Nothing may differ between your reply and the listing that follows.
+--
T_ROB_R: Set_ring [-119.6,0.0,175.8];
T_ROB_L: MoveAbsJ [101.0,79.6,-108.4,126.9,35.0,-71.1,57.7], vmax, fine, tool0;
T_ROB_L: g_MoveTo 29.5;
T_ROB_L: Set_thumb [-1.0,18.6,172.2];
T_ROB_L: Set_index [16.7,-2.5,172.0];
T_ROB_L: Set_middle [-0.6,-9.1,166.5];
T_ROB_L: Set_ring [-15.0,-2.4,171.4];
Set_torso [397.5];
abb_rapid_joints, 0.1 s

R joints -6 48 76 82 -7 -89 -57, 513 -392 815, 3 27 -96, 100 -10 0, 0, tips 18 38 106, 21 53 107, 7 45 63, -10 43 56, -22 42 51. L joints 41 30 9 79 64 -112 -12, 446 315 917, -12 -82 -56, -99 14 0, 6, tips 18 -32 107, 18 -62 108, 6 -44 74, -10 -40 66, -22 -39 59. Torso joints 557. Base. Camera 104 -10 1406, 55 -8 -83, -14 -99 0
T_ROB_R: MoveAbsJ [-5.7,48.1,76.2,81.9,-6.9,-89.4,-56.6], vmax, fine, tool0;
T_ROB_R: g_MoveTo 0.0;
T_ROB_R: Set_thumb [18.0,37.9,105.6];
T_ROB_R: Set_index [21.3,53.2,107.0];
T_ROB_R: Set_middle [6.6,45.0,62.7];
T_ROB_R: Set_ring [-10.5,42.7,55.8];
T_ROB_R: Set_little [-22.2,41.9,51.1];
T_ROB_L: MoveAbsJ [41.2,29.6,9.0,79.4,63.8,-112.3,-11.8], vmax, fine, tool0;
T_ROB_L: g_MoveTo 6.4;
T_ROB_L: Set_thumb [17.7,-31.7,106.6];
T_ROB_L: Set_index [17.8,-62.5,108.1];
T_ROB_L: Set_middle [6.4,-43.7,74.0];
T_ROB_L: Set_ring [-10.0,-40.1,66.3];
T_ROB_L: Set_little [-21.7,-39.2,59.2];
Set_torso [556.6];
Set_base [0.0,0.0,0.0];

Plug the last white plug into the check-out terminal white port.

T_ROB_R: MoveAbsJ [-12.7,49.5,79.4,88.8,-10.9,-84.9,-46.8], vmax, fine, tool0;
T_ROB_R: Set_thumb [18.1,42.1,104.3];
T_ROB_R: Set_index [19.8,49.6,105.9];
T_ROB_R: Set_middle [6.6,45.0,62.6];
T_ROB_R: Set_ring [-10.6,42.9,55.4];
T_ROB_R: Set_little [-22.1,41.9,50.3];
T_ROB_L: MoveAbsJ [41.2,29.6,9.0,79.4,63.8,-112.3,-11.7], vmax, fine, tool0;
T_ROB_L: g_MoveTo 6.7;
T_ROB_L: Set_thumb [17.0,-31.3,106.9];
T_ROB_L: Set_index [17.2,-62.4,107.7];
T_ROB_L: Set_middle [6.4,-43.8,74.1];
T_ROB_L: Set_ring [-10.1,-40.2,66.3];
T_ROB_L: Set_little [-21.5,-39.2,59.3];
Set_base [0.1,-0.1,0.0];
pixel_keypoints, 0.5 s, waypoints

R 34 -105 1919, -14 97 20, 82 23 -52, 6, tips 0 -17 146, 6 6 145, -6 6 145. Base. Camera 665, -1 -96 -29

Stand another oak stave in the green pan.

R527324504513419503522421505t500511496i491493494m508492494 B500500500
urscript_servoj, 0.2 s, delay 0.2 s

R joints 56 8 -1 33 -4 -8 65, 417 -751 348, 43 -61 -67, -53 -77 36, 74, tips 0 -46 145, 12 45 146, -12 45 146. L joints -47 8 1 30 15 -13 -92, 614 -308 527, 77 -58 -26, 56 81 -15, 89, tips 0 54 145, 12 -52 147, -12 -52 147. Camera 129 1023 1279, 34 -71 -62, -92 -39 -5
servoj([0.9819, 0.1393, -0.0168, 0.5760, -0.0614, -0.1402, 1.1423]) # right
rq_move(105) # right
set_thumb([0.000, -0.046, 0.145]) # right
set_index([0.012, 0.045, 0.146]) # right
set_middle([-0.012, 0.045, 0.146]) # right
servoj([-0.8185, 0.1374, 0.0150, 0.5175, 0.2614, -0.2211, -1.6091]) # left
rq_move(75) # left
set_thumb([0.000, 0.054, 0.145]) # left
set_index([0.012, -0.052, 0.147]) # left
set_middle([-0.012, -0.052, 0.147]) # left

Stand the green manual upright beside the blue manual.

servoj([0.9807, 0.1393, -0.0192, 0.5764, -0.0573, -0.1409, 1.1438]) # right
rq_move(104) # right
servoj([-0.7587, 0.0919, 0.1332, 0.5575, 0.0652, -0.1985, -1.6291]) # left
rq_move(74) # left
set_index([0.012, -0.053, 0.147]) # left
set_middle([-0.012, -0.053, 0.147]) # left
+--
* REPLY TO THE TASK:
T_ROB_R: Set_ring [-119.6,0.0,175.8];
T_ROB_L: MoveAbsJ [101.0,79.6,-108.4,126.9,35.0,-71.1,57.7], vmax, fine, tool0;
T_ROB_L: g_MoveTo 29.5;
T_ROB_L: Set_thumb [-1.0,18.6,172.2];
T_ROB_L: Set_index [16.7,-2.5,172.0];
T_ROB_L: Set_middle [-0.6,-9.1,166.5];
T_ROB_L: Set_ring [-15.0,-2.4,171.4];
Set_torso [397.5];
abb_rapid_joints, 0.1 s

R joints -6 48 76 82 -7 -89 -57, 513 -392 815, 3 27 -96, 100 -10 0, 0, tips 18 38 106, 21 53 107, 7 45 63, -10 43 56, -22 42 51. L joints 41 30 9 79 64 -112 -12, 446 315 917, -12 -82 -56, -99 14 0, 6, tips 18 -32 107, 18 -62 108, 6 -44 74, -10 -40 66, -22 -39 59. Torso joints 557. Base. Camera 104 -10 1406, 55 -8 -83, -14 -99 0
T_ROB_R: MoveAbsJ [-5.7,48.1,76.2,81.9,-6.9,-89.4,-56.6], vmax, fine, tool0;
T_ROB_R: g_MoveTo 0.0;
T_ROB_R: Set_thumb [18.0,37.9,105.6];
T_ROB_R: Set_index [21.3,53.2,107.0];
T_ROB_R: Set_middle [6.6,45.0,62.7];
T_ROB_R: Set_ring [-10.5,42.7,55.8];
T_ROB_R: Set_little [-22.2,41.9,51.1];
T_ROB_L: MoveAbsJ [41.2,29.6,9.0,79.4,63.8,-112.3,-11.8], vmax, fine, tool0;
T_ROB_L: g_MoveTo 6.4;
T_ROB_L: Set_thumb [17.7,-31.7,106.6];
T_ROB_L: Set_index [17.8,-62.5,108.1];
T_ROB_L: Set_middle [6.4,-43.7,74.0];
T_ROB_L: Set_ring [-10.0,-40.1,66.3];
T_ROB_L: Set_little [-21.7,-39.2,59.2];
Set_torso [556.6];
Set_base [0.0,0.0,0.0];

Plug the last white plug into the check-out terminal white port.

T_ROB_R: MoveAbsJ [-12.7,49.5,79.4,88.8,-10.9,-84.9,-46.8], vmax, fine, tool0;
T_ROB_R: Set_thumb [18.1,42.1,104.3];
T_ROB_R: Set_index [19.8,49.6,105.9];
T_ROB_R: Set_middle [6.6,45.0,62.6];
T_ROB_R: Set_ring [-10.6,42.9,55.4];
T_ROB_R: Set_little [-22.1,41.9,50.3];
T_ROB_L: MoveAbsJ [41.2,29.6,9.0,79.4,63.8,-112.3,-11.7], vmax, fine, tool0;
T_ROB_L: g_MoveTo 6.7;
T_ROB_L: Set_thumb [17.0,-31.3,106.9];
T_ROB_L: Set_index [17.2,-62.4,107.7];
T_ROB_L: Set_middle [6.4,-43.8,74.1];
T_ROB_L: Set_ring [-10.1,-40.2,66.3];
T_ROB_L: Set_little [-21.5,-39.2,59.3];
Set_base [0.1,-0.1,0.0];
pixel_keypoints, 0.5 s, waypoints

R 34 -105 1919, -14 97 20, 82 23 -52, 6, tips 0 -17 146, 6 6 145, -6 6 145. Base. Camera 665, -1 -96 -29

Stand another oak stave in the green pan.

R527324504513419503522421505t500511496i491493494m508492494 B500500500
urscript_servoj, 0.2 s, delay 0.2 s

R joints 56 8 -1 33 -4 -8 65, 417 -751 348, 43 -61 -67, -53 -77 36, 74, tips 0 -46 145, 12 45 146, -12 45 146. L joints -47 8 1 30 15 -13 -92, 614 -308 527, 77 -58 -26, 56 81 -15, 89, tips 0 54 145, 12 -52 147, -12 -52 147. Camera 129 1023 1279, 34 -71 -62, -92 -39 -5
servoj([0.9819, 0.1393, -0.0168, 0.5760, -0.0614, -0.1402, 1.1423]) # right
rq_move(105) # right
set_thumb([0.000, -0.046, 0.145]) # right
set_index([0.012, 0.045, 0.146]) # right
set_middle([-0.012, 0.045, 0.146]) # right
servoj([-0.8185, 0.1374, 0.0150, 0.5175, 0.2614, -0.2211, -1.6091]) # left
rq_move(75) # left
set_thumb([0.000, 0.054, 0.145]) # left
set_index([0.012, -0.052, 0.147]) # left
set_middle([-0.012, -0.052, 0.147]) # left

Stand the green manual upright beside the blue manual.

servoj([0.9807, 0.1393, -0.0192, 0.5764, -0.0573, -0.1409, 1.1438]) # right
rq_move(104) # right
servoj([-0.7587, 0.0919, 0.1332, 0.5575, 0.0652, -0.1985, -1.6291]) # left
rq_move(74) # left
set_index([0.012, -0.053, 0.147]) # left
set_middle([-0.012, -0.053, 0.147]) # left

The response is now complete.